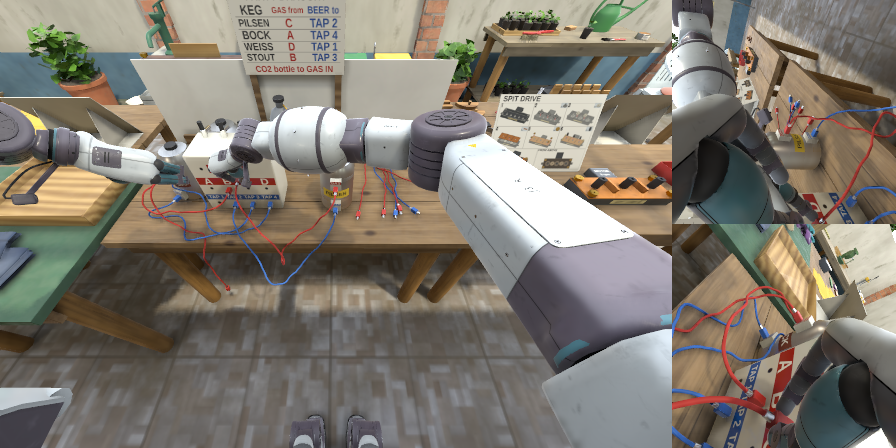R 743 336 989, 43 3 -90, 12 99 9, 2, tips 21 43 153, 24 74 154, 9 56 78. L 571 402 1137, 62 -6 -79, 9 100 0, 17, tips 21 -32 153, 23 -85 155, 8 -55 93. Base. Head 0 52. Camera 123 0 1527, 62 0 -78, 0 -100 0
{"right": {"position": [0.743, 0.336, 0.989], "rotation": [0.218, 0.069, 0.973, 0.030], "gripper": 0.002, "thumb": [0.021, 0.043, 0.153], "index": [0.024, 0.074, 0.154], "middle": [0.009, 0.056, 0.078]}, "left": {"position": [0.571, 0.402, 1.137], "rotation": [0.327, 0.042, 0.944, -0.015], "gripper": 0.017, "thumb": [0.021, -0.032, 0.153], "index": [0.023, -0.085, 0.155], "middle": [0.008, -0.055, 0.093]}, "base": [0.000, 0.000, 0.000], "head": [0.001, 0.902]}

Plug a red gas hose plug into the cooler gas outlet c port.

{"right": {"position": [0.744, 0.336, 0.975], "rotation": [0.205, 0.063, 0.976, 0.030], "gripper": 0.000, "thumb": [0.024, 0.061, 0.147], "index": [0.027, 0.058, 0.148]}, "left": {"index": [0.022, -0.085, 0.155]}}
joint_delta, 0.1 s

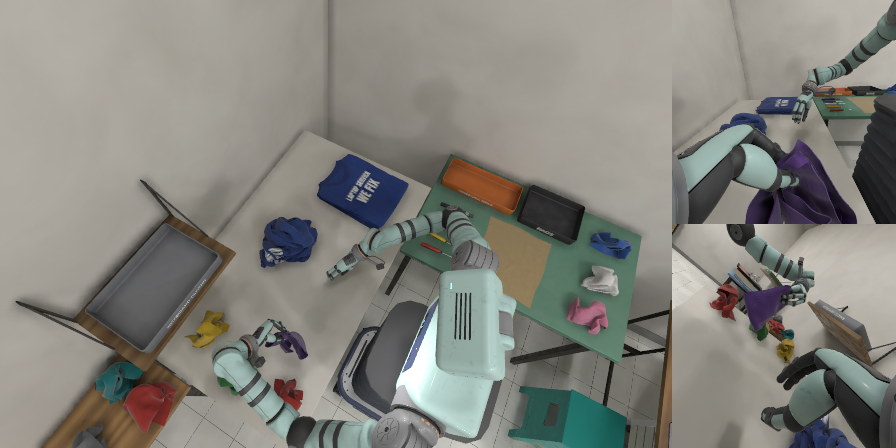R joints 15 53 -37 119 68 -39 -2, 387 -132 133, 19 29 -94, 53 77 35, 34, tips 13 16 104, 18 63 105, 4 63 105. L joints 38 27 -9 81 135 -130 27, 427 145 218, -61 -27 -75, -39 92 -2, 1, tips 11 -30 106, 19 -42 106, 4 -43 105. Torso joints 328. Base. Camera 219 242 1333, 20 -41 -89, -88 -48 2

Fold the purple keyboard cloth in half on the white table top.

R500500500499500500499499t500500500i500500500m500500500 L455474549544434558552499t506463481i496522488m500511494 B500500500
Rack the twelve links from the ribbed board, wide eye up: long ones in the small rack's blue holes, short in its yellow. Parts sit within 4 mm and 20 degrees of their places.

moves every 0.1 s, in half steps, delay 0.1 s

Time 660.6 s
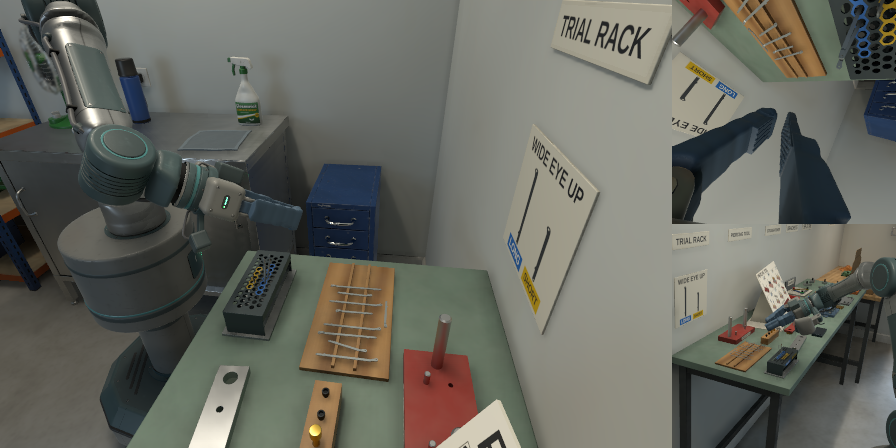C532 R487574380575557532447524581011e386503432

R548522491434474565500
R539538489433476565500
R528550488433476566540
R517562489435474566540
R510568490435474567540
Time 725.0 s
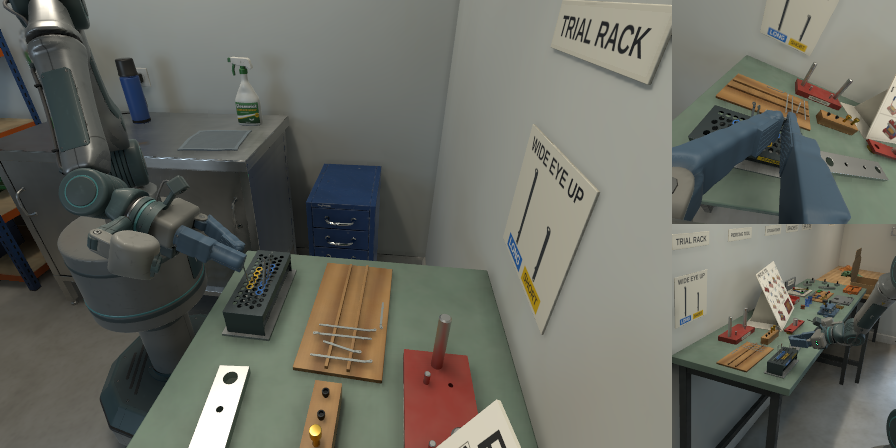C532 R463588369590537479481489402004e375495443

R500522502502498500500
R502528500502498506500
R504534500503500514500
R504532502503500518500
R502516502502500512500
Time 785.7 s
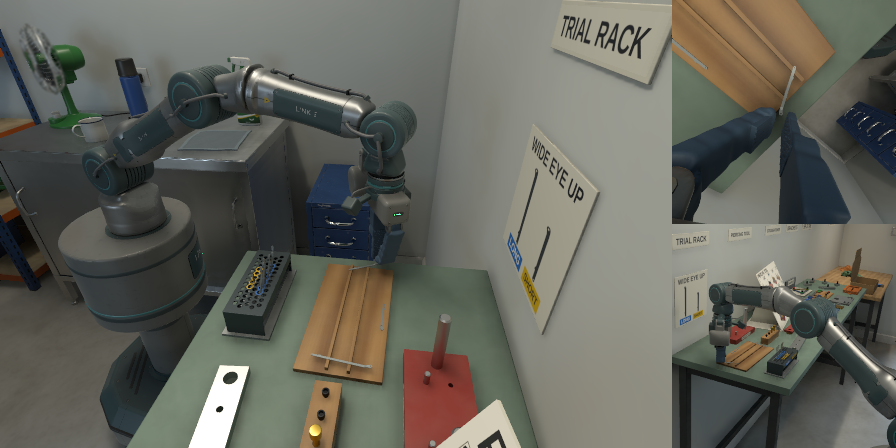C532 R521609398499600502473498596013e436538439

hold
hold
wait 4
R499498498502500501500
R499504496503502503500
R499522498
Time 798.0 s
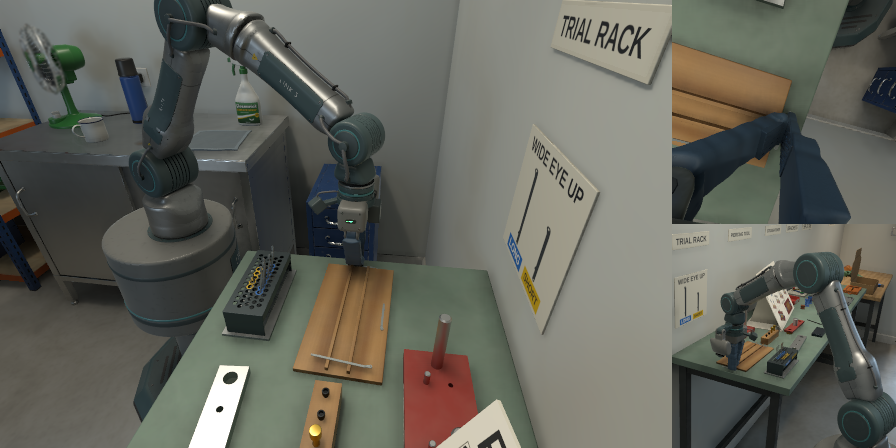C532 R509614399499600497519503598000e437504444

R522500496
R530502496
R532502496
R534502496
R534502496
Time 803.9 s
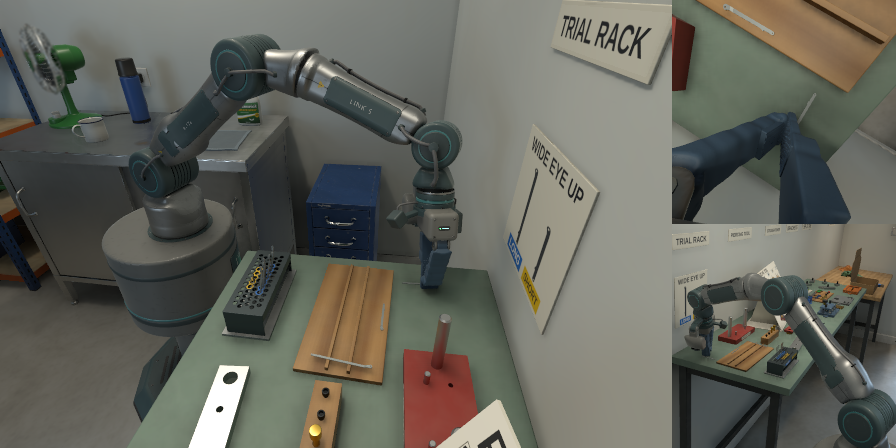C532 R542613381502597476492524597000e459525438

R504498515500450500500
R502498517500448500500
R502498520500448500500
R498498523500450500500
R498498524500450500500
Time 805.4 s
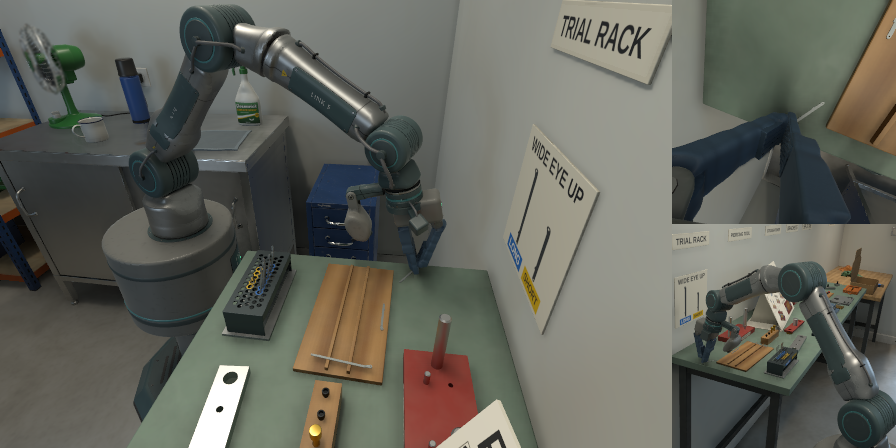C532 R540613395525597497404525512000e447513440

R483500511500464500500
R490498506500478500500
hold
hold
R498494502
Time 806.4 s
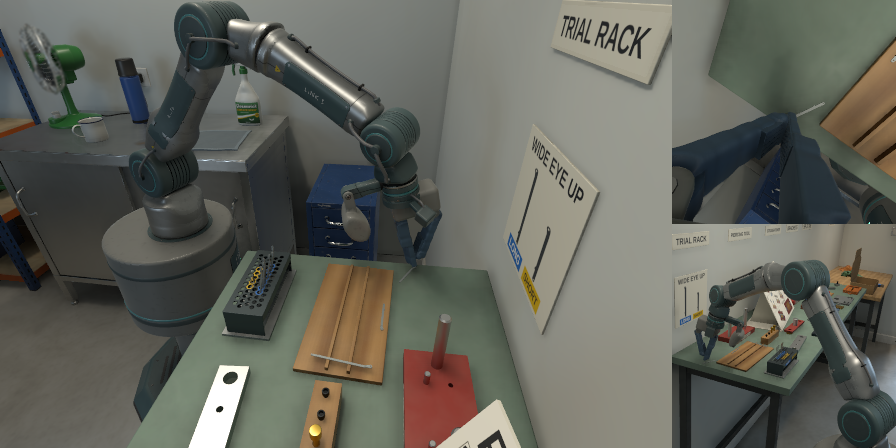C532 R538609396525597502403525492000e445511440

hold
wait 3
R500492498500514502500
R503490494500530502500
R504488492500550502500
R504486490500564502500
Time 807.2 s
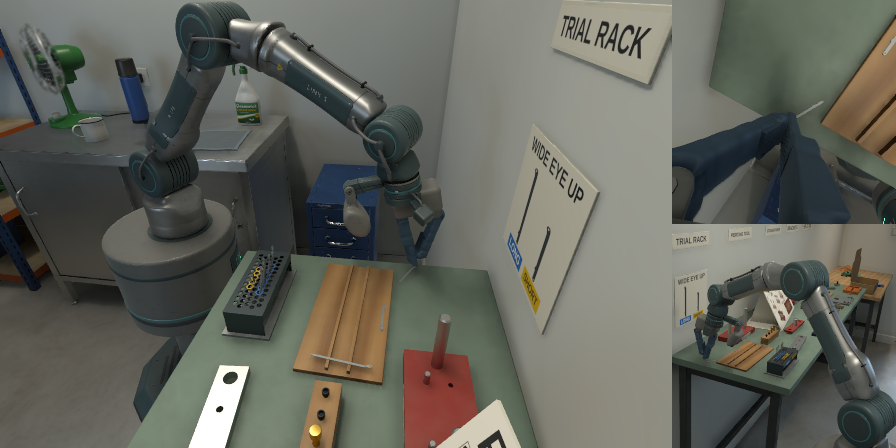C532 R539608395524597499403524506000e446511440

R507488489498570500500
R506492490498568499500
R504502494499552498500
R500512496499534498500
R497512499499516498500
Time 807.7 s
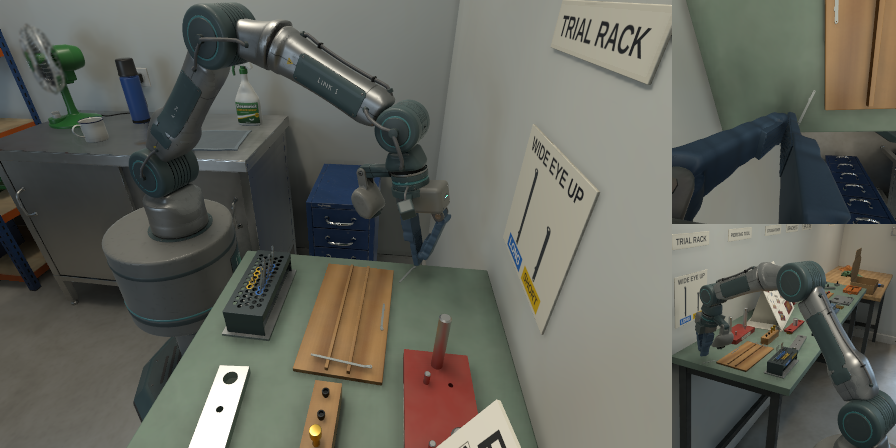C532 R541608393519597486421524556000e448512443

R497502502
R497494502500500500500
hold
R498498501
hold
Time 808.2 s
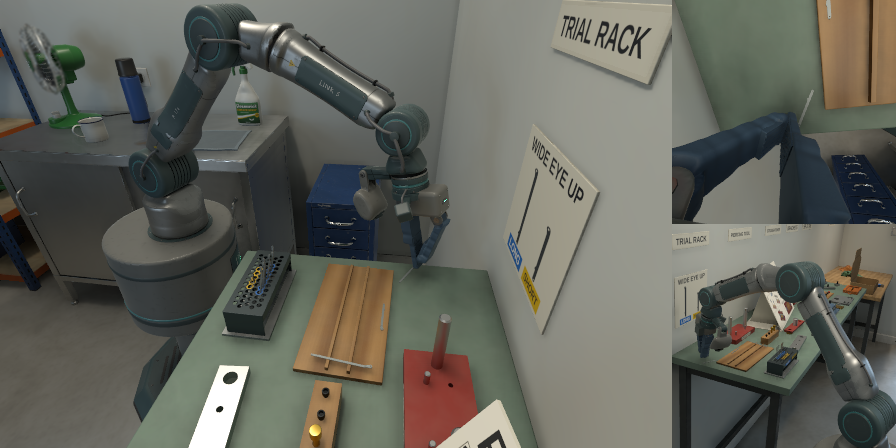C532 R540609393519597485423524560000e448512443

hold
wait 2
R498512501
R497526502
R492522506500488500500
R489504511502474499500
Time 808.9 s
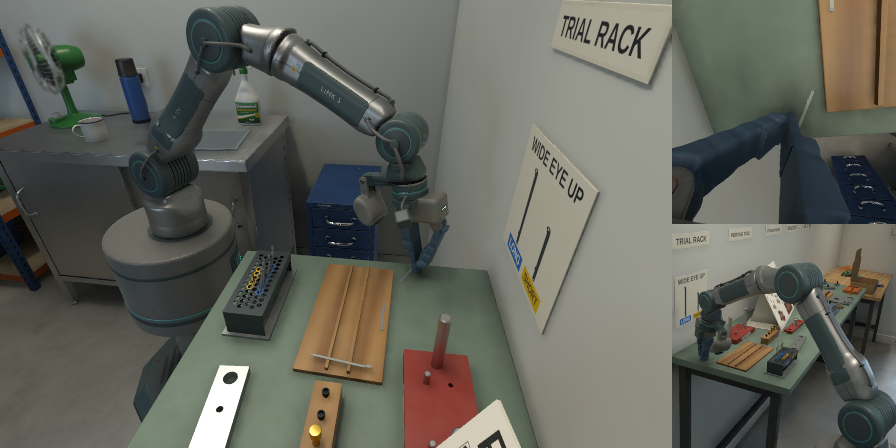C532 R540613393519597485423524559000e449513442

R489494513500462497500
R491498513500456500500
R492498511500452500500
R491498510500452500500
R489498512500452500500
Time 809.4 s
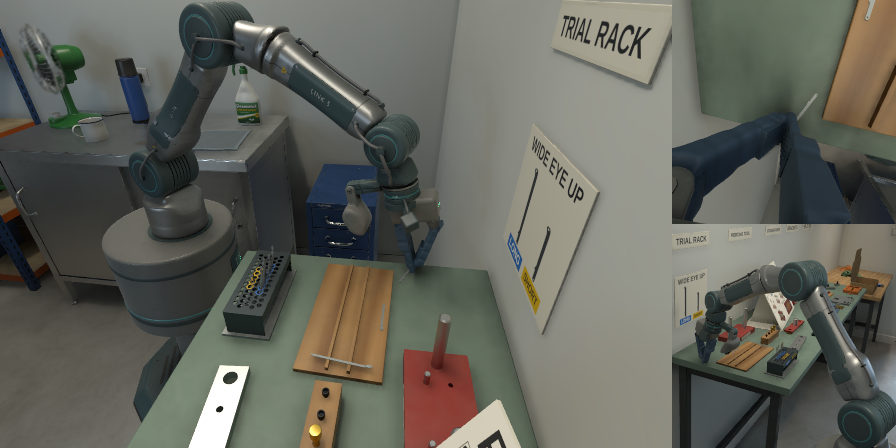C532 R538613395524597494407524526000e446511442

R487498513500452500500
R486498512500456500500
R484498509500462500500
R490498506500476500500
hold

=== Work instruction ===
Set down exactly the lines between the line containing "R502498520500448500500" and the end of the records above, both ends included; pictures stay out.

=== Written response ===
R502498520500448500500
R498498523500450500500
R498498524500450500500
Time 805.4 s
C532 R540613395525597497404525512000e447513440

R483500511500464500500
R490498506500478500500
hold
hold
R498494502
Time 806.4 s
C532 R538609396525597502403525492000e445511440

hold
wait 3
R500492498500514502500
R503490494500530502500
R504488492500550502500
R504486490500564502500
Time 807.2 s
C532 R539608395524597499403524506000e446511440

R507488489498570500500
R506492490498568499500
R504502494499552498500
R500512496499534498500
R497512499499516498500
Time 807.7 s
C532 R541608393519597486421524556000e448512443

R497502502
R497494502500500500500
hold
R498498501
hold
Time 808.2 s
C532 R540609393519597485423524560000e448512443

hold
wait 2
R498512501
R497526502
R492522506500488500500
R489504511502474499500
Time 808.9 s
C532 R540613393519597485423524559000e449513442

R489494513500462497500
R491498513500456500500
R492498511500452500500
R491498510500452500500
R489498512500452500500
Time 809.4 s
C532 R538613395524597494407524526000e446511442

R487498513500452500500
R486498512500456500500
R484498509500462500500
R490498506500476500500
hold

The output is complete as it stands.